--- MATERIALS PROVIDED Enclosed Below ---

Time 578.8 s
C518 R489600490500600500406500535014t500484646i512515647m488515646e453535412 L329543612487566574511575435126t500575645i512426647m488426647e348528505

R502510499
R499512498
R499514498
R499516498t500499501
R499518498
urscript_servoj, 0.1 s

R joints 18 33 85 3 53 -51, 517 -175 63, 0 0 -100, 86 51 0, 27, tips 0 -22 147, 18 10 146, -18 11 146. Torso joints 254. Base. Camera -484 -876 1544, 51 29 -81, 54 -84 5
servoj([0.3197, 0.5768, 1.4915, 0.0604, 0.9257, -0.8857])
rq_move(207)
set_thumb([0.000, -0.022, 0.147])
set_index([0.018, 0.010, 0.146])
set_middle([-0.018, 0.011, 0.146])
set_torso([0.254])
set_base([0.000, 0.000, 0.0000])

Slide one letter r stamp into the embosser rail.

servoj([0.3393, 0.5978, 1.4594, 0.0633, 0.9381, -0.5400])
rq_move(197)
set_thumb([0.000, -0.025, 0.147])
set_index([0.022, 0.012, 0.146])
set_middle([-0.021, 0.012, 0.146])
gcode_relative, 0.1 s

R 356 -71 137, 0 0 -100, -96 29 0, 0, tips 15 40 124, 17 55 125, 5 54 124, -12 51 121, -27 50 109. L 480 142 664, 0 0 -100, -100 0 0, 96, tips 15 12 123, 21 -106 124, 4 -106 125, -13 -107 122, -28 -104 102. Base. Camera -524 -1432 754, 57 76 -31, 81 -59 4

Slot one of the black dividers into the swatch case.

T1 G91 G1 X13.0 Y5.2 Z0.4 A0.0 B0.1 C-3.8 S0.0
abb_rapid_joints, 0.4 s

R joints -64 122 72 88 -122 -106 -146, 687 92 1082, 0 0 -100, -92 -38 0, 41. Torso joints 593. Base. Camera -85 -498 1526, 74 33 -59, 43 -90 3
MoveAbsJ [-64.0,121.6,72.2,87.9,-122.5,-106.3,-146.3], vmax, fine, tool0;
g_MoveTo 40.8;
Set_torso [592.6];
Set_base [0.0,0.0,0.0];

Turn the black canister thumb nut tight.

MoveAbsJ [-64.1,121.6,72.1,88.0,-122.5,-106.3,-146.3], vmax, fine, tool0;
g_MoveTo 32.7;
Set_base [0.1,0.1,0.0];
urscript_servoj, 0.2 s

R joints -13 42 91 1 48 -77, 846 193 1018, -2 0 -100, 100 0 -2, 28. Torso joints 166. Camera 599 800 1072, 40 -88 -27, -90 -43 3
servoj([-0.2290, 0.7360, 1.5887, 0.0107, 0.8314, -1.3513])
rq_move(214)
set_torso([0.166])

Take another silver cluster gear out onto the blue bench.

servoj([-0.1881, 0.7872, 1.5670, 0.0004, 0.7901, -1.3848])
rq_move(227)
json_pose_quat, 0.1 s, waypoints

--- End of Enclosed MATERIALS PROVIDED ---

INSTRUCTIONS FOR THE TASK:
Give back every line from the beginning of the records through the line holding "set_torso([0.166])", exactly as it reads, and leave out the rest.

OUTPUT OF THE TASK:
Time 578.8 s
C518 R489600490500600500406500535014t500484646i512515647m488515646e453535412 L329543612487566574511575435126t500575645i512426647m488426647e348528505

R502510499
R499512498
R499514498
R499516498t500499501
R499518498
urscript_servoj, 0.1 s

R joints 18 33 85 3 53 -51, 517 -175 63, 0 0 -100, 86 51 0, 27, tips 0 -22 147, 18 10 146, -18 11 146. Torso joints 254. Base. Camera -484 -876 1544, 51 29 -81, 54 -84 5
servoj([0.3197, 0.5768, 1.4915, 0.0604, 0.9257, -0.8857])
rq_move(207)
set_thumb([0.000, -0.022, 0.147])
set_index([0.018, 0.010, 0.146])
set_middle([-0.018, 0.011, 0.146])
set_torso([0.254])
set_base([0.000, 0.000, 0.0000])

Slide one letter r stamp into the embosser rail.

servoj([0.3393, 0.5978, 1.4594, 0.0633, 0.9381, -0.5400])
rq_move(197)
set_thumb([0.000, -0.025, 0.147])
set_index([0.022, 0.012, 0.146])
set_middle([-0.021, 0.012, 0.146])
gcode_relative, 0.1 s

R 356 -71 137, 0 0 -100, -96 29 0, 0, tips 15 40 124, 17 55 125, 5 54 124, -12 51 121, -27 50 109. L 480 142 664, 0 0 -100, -100 0 0, 96, tips 15 12 123, 21 -106 124, 4 -106 125, -13 -107 122, -28 -104 102. Base. Camera -524 -1432 754, 57 76 -31, 81 -59 4

Slot one of the black dividers into the swatch case.

T1 G91 G1 X13.0 Y5.2 Z0.4 A0.0 B0.1 C-3.8 S0.0
abb_rapid_joints, 0.4 s

R joints -64 122 72 88 -122 -106 -146, 687 92 1082, 0 0 -100, -92 -38 0, 41. Torso joints 593. Base. Camera -85 -498 1526, 74 33 -59, 43 -90 3
MoveAbsJ [-64.0,121.6,72.2,87.9,-122.5,-106.3,-146.3], vmax, fine, tool0;
g_MoveTo 40.8;
Set_torso [592.6];
Set_base [0.0,0.0,0.0];

Turn the black canister thumb nut tight.

MoveAbsJ [-64.1,121.6,72.1,88.0,-122.5,-106.3,-146.3], vmax, fine, tool0;
g_MoveTo 32.7;
Set_base [0.1,0.1,0.0];
urscript_servoj, 0.2 s

R joints -13 42 91 1 48 -77, 846 193 1018, -2 0 -100, 100 0 -2, 28. Torso joints 166. Camera 599 800 1072, 40 -88 -27, -90 -43 3
servoj([-0.2290, 0.7360, 1.5887, 0.0107, 0.8314, -1.3513])
rq_move(214)
set_torso([0.166])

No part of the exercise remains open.